British comedian and actor (1907–1967)

Hal Monty (born Albert Sutan; 21 December 1907 - 17 November 1967) was a British comedian and actor.

==Life and career==
Sutan was born in Glasgow, the son of Russian Jewish immigrants, and grew up in London. In the late 1920s, he performed as one half of a dance act, Grade and Sutton, with Boris Winogradsky, who later took the name Bernard Delfont.

He worked as both Albert Sutton and Eddie May, before taking the stage name Hal Monty. He developed a career in variety shows as a dancer and comedian, with the billing "Laugh and Be Happy". He also worked as a booking agent. By the time of the Second World War he was established as a slapstick comedian, and performed balloon modelling. He was popular as an armed forces entertainer, and toured with his own revue, Hal Monty's Blackbirds. He appeared on BBC Radio shows including Variety Bandbox and The Happidrome, sometimes credited as "the khaki-clad comedian" or "The General Forces Favourite". He toured with ENSA in 1945.

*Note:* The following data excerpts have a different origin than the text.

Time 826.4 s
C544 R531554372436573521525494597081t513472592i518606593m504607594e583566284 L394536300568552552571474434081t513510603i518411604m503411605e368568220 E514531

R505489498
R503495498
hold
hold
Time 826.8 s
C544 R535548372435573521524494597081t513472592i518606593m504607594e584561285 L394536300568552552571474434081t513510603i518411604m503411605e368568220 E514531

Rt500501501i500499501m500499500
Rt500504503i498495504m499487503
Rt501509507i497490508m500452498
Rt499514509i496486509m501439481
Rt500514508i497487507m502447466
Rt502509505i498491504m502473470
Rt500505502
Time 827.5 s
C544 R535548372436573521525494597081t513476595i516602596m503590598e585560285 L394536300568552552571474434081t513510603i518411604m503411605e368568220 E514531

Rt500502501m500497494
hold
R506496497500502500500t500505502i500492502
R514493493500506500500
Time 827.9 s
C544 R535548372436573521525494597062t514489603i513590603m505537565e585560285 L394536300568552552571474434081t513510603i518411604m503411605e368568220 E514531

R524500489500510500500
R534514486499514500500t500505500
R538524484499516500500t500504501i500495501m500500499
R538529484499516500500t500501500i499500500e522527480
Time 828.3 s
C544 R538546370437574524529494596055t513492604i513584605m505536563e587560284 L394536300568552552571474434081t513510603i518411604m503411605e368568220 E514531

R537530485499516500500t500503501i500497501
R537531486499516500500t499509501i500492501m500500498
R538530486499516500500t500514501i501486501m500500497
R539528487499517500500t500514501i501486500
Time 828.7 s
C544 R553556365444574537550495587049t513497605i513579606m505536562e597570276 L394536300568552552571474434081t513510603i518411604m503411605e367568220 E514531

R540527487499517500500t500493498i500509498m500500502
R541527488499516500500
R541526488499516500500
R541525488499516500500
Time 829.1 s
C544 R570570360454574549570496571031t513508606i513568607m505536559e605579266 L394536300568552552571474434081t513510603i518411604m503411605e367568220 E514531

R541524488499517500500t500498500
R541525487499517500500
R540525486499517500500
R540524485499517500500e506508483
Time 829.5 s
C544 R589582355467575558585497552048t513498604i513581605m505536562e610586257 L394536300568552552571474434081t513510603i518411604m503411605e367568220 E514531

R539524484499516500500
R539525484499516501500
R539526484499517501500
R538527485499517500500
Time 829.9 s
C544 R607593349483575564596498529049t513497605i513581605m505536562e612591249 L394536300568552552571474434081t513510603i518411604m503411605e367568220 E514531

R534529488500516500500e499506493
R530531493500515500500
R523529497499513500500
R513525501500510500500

In 1949 he starred in two British comedy films as a military recruit, Bless 'Em All (alongside Max Bygraves in his screen debut), and its sequel Skimpy in the Navy, which he co-wrote. He toured Sweden in 1949 with his Blackbirds revue; performed in pantomimes in Britain; and appeared in the television show Variety Parade in 1953. He continued to tour through the 1950s and later, appearing in Singapore in 1966.

He died in Saigon, Vietnam, in 1967, at the age of 59.